When it comes to teachers, teaching, and learning, the word “responsibility” seems to be used interchangeably with the word “accountability.” This is more than semantics. There are consequences to being accountable and responsible for someone else’s learning. So what is the difference?
Should teachers be held accountable for what learners are supposed to learn? If teachers are accountable for what their students are learning, are students only learning for their teachers or a grade, not for themselves? Have you ever heard from your students, “Aren’t you supposed to be teaching me?” Some days I just shake my head. How did our kids get so compliant?
Where does intrinsic motivation factor in the equation? Evaluations of teachers are often based on student performance and data, so teachers feel not only accountable but responsible for what their kids learn. Doesn’t this seem backward?
When learners write something they are interested in for an audience of their peers, they are more motivated to write, read each other’s work, and are okay with being responsible for what they learn. You see, in this case, they are driving their learning around something that matters to them.
Responsibility means a moral obligation and something taken upon one’s self.

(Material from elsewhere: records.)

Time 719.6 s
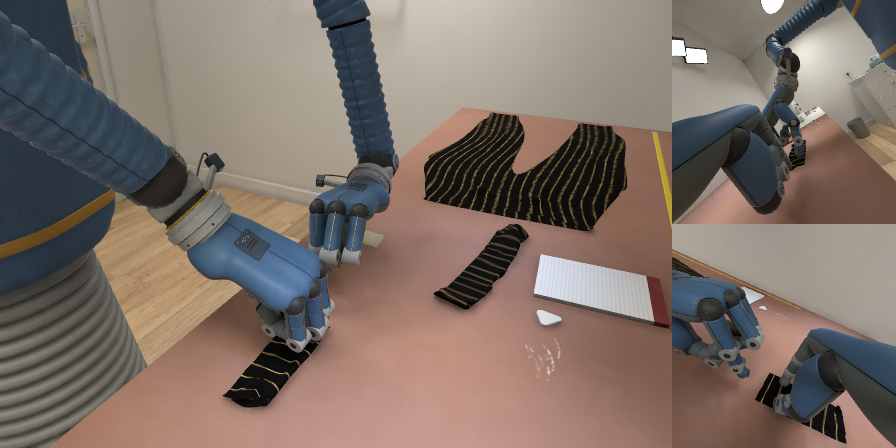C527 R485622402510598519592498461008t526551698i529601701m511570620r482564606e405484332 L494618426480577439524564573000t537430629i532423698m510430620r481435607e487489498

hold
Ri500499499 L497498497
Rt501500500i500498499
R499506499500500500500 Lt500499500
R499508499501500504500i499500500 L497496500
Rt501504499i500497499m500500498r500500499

Most of the teachers I know feel wholly and morally responsible for what their students learn. Most of us went into the profession to make a difference in children’s lives. Is it really a teacher’s responsibility for their students to learn the content?

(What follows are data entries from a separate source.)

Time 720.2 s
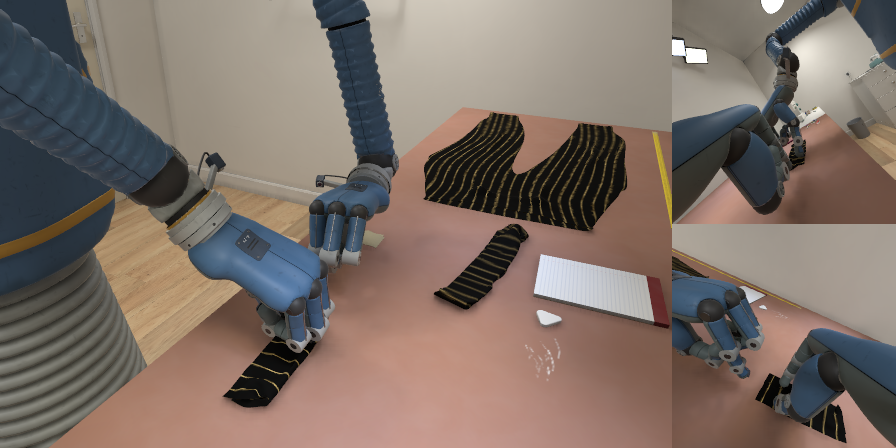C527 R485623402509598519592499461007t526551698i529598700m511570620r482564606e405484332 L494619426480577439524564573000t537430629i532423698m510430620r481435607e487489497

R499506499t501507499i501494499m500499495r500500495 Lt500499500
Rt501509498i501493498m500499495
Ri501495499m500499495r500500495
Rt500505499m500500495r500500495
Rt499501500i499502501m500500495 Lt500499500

Accountability is more of a social contract or social obligation. Accountability can be measurable. accountability denotes answerability, for the completion of a task assigned. [Surbhi, 2016]

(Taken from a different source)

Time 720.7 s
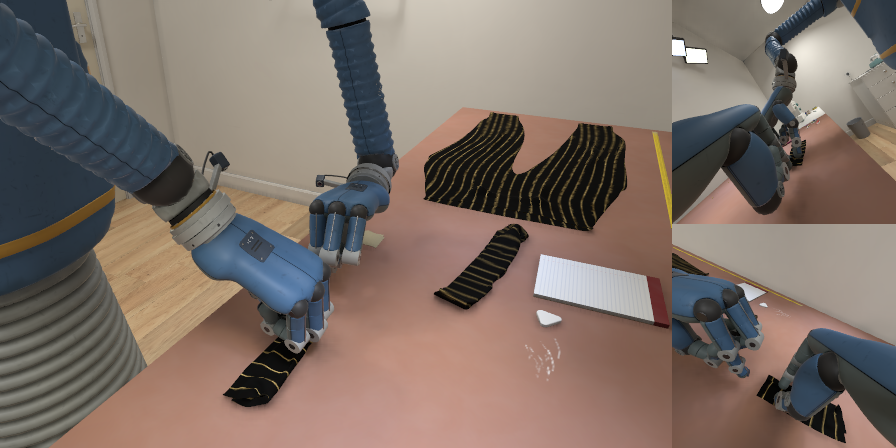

If these are the correct definitions, then “accountability” refers to making, keeping, and managing agreements and expectations. “Responsibility” is the feeling of ownership. So that’s it! That’s what making learning personal is all about: being responsible for our own learning. Maybe this also means that all learners of any age need to be held accountable for what they learn or do not learn by taking responsibility for their own learning.
Teachers usually feel a responsibility to create an environment that engages and motivates kids to want to learn. Dave Truss (@datruss) wrote on his blog post: Personalization and Responsibility that educators openly sharing in learning communities create an environment where teachers are learners, too. They can model what they want from learners. He stated that when learners and teachers reflect on their own learning and communicate it to each other, they are intensifying their understanding about a topic, their learning strengths, and the areas in which they need to develop further.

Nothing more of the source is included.